Over-expression of LINC01133 in cervical cancer cells has increased their proliferation and metastatic ability while reducing their apoptosis. LINC01133 silencing has inhibited their malignant phenotype. Functionally, up-regulation of LINC01133 results in reduction of miR-30a-5p levels and enhancement of FOXD1 levels [16].

LINC01133 has also been shown to regulate malignant behavior of triple negative breast cancer cells. In fact, LINC01133 could sufficiently promote phenotypic and growth features of cancer stem cells. This lncRNA directly mediates the mesenchymal stem/stromal cells-induced miR-199a-FOXP2 axis. LINC01133 can also regulate expression of the pluripotency-determining gene KLF4 [17].

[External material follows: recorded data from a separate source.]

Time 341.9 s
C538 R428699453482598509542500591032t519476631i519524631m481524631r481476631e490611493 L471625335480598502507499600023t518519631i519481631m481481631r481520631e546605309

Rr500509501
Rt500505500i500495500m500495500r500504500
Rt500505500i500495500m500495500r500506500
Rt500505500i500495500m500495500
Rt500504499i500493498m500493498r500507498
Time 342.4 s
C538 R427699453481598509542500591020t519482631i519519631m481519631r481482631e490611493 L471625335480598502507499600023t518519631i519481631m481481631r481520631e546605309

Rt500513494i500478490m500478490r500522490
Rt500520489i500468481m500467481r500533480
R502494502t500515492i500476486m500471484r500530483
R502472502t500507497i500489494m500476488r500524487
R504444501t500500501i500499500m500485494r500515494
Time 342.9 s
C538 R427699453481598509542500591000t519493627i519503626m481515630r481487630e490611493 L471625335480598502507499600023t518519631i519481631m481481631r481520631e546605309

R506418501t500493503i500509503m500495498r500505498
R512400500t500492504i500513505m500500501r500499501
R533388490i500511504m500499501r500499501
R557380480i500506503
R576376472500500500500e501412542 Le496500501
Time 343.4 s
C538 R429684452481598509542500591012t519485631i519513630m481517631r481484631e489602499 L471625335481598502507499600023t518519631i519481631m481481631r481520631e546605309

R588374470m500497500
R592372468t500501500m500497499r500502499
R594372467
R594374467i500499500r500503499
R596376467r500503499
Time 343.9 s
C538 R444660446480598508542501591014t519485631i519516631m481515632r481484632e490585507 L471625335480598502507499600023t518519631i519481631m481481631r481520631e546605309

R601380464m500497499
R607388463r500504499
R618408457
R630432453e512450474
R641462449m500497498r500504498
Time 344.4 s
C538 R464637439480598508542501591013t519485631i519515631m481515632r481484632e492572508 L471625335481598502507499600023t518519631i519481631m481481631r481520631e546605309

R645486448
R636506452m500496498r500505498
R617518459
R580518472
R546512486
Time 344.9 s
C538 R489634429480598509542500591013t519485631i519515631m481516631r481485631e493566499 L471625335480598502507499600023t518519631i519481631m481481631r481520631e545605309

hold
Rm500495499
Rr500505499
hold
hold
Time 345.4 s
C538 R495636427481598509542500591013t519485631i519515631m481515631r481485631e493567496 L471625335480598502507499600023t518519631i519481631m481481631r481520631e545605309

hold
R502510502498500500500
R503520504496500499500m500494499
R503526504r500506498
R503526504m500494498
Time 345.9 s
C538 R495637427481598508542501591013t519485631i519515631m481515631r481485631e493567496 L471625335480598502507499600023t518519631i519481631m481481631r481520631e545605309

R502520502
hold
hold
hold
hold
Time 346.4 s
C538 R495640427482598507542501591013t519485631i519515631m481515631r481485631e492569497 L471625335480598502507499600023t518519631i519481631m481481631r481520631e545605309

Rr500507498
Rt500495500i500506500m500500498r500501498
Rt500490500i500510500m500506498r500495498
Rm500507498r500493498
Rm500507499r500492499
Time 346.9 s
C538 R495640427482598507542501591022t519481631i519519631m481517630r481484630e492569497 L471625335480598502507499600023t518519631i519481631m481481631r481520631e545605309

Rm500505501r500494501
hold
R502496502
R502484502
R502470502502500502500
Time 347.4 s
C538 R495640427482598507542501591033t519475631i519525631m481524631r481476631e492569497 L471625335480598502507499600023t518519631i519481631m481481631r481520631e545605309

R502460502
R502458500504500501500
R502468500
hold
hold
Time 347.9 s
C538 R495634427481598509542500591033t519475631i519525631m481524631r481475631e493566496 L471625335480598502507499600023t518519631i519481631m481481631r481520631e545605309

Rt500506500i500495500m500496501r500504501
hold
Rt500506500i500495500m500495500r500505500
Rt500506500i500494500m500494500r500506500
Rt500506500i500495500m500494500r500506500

LINC01133 has also been revealed to be up-regulated in pancreatic cancer cells in association with higher DKK1 methylation and up-regulation of genes involved in the Wnt signaling pathway. LINC01133 binds with DKK1 promoter, inducing H3K27 trimethylation and decreasing its expression. However, Wnt-5a, MMP-7, and β-catenin levels have been found to be up-regulated following LINC01133 binding. Over-expression of LINC01133 has promoted proliferative potential and invasiveness of pancreatic cancer cells [18].

Hepatocellular carcinoma

Up-regulation of LINC01133 in hepatocellular cancer cells has enhanced proliferation of these cells and induced aggressive phenotype in these cells. Mechanistically, LINC01133 sponges miR-199a-5p and increases expression of SNAI1, facilitating epithelial-mesenchymal transition (EMT) program in these cells. Moreover, LINC01133 has a functional interaction with Annexin A2 (ANXA2) to induce activity of ANXA2/STAT3 axis [19].

Lung cancer

LINC01133 silencing has been shown to decrease proliferative ability, migratory potential and invasiveness of non-small cell lung cancer cells and induce cell cycle arrest at G1/S stage. Mechanistically, LINC01133 has interaction with EZH2 and LSD1 to recruit these proteins to the promoter regions of KLF2, P21 or E-cadherin promoters to suppress their transcription [20].

Fig. 1
figure 1

Oncogenic roles of LINC01133 in cancers. Detailed information about mechanism of involvement of LINC01133 in these cancers is provided in Table 1. ↑ shows up-regulation. ┴ shows inhibitory effect

Full size image

Gastrointestinal cancers

LINC01133 has been shown to be down-regulated in gastric cancer cell lines. LINC01133 silencing has enhanced proliferation and migration, and induced the EMT program in gastric cancer cells, while its up-regulation has induced opposite impact. Based on the bioinformatics analyses and luciferase assay, miR-106a-3p has been found to be directly targeted by LINC01133. Mechanistically, miR-106a-3p can target adenomatous polyposis coli (APC) gene and decrease its expression. Taken together, LINC01133/miR-106a-3p has been found as a functional axis in suppression of EMT and metastasis through decreasing activity of the Wnt/β-catenin pathway via affecting APC levels [21]. Another study has shown that LINC01133 can up-regulate SST via binding to miR-576-5p. Up-regulation miR-576-5p or inhibition of SST has upturned the biological effects of LINC01133 in gastric cancer cells. Thus, LINC01133 up-regulation can suppress development of gastric cancer through decreasing expression of miR-576-5p and enhancing SST levels [22].

Fig. 2
figure 2

Tumor suppressor roles of LINC01133 in cancers. Detailed information about mechanism of involvement of LINC01133 in these cancers is provided in Table 1. ↑ shows up-regulation.┴ shows inhibitory effect

Full size image
Table 1 Expression of LINC01133 in cell lines
Full size table

Animal studies

Up-regulation of LINC01133 hepatocellular cancer cells has enhanced growth of hepatocellular carcinoma and lung metastasis in animal models, while its silencing has led to opposite effects [19]. An experiment in animal model of epithelial ovarian cancer has shown that up-regulation of this lncRNA has enhanced the metastatic ability of cells [14]. However, another study has reported enhancement of tumor weigh and volume as well as increase in metastasis following LINC01133 silencing [15].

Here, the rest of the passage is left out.